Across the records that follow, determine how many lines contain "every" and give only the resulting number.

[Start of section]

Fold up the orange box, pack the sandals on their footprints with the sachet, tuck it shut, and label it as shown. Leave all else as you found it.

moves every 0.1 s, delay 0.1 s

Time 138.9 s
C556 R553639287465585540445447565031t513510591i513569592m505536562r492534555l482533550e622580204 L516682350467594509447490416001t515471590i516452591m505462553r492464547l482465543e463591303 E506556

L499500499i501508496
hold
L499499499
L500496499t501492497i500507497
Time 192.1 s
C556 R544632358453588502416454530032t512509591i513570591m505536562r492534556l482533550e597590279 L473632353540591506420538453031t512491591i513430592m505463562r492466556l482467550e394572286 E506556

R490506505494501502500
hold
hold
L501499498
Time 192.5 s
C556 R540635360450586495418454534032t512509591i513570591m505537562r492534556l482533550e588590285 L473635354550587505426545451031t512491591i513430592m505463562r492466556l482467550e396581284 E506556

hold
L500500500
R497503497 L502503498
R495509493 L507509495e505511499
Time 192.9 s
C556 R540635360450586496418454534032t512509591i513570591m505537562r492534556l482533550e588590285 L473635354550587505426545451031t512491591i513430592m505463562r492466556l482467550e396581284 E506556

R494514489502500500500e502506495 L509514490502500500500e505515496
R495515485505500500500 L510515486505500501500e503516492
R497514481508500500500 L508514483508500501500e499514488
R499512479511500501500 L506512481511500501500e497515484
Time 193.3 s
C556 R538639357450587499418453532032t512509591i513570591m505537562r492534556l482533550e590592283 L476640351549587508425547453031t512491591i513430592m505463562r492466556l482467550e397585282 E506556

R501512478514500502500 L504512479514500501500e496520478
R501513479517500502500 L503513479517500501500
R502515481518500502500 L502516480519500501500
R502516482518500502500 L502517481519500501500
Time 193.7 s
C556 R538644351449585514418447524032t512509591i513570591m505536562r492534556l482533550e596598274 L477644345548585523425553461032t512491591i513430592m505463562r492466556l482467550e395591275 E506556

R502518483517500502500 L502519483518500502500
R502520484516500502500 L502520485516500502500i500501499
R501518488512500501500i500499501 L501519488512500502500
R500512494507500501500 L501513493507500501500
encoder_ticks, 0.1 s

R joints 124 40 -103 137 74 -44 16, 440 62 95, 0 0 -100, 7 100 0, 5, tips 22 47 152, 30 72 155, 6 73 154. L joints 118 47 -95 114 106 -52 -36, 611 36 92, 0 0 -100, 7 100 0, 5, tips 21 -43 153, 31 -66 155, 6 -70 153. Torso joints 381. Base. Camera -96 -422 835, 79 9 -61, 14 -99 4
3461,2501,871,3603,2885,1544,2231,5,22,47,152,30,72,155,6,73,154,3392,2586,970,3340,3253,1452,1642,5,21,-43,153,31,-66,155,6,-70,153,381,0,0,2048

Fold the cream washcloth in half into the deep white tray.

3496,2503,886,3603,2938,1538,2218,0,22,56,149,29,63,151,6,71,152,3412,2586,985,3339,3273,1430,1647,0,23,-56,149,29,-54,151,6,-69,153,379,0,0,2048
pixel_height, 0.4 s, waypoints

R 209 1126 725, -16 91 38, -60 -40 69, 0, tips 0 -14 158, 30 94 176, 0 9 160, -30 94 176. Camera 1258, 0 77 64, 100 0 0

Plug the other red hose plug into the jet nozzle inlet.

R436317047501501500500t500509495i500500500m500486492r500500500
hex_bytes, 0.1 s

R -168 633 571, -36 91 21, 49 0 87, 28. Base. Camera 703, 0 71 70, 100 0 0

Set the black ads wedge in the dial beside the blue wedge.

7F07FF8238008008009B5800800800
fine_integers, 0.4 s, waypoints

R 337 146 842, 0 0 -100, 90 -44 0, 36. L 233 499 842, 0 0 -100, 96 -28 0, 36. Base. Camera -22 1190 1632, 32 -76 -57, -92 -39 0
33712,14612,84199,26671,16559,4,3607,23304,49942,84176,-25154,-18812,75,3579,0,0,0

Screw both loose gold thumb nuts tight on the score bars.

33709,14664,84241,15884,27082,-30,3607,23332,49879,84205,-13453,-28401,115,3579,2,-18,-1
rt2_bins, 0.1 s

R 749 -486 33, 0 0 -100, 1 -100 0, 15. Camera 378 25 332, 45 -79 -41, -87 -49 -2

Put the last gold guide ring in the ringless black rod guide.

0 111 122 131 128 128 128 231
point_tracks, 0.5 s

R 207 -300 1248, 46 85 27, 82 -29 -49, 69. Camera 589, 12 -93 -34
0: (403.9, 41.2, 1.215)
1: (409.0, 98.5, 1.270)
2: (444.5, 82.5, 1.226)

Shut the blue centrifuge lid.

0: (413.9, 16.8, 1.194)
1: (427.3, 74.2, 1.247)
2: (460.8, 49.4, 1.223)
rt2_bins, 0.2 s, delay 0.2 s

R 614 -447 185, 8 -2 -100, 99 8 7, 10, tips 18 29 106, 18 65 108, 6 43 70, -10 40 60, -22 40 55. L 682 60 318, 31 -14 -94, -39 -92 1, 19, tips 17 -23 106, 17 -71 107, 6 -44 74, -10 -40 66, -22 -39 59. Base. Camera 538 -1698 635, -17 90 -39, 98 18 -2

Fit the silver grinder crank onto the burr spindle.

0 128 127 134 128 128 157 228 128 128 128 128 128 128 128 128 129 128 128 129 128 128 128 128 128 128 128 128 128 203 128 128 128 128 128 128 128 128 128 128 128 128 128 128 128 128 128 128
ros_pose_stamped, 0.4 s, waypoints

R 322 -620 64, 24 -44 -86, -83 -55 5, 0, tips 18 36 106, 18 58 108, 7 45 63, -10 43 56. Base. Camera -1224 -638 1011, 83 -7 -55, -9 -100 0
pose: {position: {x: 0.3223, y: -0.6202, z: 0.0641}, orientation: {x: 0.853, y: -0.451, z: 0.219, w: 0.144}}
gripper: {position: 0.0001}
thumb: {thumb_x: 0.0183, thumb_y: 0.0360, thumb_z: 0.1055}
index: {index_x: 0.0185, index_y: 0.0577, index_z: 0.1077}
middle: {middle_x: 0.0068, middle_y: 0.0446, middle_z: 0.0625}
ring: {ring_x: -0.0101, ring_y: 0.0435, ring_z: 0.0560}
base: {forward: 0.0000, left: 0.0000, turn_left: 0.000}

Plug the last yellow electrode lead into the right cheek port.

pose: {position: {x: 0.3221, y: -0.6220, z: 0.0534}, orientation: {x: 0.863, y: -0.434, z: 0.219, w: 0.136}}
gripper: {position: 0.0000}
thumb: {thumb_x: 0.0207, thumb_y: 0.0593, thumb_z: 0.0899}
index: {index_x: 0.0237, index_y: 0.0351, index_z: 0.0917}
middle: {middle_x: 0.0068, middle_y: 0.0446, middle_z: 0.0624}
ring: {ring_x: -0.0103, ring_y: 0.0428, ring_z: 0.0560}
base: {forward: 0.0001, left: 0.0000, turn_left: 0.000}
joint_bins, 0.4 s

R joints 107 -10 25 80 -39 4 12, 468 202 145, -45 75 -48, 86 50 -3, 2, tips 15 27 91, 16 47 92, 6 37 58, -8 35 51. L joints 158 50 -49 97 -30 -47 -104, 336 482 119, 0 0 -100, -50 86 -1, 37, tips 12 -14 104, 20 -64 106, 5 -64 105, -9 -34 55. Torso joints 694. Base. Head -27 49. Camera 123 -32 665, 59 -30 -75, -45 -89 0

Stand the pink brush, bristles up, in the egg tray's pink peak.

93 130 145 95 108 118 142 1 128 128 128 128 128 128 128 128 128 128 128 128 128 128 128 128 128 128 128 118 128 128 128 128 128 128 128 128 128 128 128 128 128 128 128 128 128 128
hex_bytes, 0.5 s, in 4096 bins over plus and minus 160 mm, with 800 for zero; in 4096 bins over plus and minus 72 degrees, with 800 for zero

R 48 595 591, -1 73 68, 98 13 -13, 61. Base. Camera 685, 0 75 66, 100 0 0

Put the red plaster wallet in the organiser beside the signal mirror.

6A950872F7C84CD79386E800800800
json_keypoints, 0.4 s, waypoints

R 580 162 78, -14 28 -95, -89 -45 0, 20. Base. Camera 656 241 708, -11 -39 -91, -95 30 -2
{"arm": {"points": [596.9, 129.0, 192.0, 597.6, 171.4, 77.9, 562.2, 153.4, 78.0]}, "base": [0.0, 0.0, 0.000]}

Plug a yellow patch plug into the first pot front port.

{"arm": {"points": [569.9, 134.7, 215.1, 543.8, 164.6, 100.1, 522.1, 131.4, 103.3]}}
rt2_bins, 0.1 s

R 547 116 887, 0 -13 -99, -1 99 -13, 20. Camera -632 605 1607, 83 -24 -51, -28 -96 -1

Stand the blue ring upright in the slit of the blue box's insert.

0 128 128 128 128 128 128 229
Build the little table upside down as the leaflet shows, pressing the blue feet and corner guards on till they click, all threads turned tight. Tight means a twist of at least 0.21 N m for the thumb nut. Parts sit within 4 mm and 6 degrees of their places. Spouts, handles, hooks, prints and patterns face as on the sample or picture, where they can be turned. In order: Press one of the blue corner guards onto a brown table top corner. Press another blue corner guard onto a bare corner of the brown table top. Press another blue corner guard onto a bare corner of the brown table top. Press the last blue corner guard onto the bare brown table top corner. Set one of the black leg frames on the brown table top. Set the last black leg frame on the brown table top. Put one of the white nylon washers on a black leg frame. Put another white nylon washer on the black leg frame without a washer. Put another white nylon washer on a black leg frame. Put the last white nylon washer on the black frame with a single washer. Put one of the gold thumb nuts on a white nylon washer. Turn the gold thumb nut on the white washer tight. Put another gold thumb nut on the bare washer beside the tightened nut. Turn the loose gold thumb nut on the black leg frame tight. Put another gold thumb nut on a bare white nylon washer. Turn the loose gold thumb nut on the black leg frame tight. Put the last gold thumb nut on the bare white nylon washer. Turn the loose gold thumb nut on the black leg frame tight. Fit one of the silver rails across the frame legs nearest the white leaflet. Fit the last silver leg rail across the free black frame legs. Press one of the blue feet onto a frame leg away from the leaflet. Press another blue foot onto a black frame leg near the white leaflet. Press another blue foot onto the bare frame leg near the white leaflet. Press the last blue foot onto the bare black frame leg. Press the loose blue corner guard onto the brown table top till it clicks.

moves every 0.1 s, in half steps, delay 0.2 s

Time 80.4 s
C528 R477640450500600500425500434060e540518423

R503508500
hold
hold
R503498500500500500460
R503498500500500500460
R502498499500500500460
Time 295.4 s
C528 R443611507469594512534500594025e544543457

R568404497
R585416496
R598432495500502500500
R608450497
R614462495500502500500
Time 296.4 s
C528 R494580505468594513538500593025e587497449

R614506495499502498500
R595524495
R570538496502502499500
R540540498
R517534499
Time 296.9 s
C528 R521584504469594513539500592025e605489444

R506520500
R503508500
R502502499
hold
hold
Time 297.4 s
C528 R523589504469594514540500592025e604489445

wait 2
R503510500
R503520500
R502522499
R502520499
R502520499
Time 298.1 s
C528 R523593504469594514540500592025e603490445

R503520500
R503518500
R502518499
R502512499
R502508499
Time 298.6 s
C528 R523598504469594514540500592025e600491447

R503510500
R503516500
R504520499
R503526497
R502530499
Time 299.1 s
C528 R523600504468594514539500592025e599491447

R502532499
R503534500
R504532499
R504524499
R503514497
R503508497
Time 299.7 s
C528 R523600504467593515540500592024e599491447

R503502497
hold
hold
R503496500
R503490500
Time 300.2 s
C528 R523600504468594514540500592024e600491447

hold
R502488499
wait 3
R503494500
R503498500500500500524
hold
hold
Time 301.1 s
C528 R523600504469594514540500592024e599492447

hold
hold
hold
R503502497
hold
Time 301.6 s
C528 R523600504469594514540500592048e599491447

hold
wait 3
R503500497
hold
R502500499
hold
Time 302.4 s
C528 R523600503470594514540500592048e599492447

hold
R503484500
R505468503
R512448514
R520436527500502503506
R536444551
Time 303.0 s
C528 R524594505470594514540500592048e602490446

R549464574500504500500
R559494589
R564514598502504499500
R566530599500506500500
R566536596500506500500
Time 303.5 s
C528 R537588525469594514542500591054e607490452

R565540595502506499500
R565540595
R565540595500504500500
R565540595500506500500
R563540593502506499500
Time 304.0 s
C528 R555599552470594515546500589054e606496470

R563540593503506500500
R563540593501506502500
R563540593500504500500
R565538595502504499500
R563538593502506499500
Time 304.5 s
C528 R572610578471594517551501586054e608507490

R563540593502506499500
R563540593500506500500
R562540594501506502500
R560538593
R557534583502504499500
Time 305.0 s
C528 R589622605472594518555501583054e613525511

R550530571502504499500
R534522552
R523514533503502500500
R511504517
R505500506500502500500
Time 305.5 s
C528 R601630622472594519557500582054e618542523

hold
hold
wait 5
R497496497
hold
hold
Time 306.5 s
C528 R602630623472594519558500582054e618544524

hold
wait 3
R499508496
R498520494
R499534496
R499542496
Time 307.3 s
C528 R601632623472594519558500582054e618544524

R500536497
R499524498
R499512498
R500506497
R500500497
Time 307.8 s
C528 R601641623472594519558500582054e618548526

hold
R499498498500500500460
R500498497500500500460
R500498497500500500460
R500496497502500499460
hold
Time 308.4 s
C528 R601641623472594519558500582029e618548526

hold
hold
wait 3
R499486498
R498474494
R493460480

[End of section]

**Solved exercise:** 2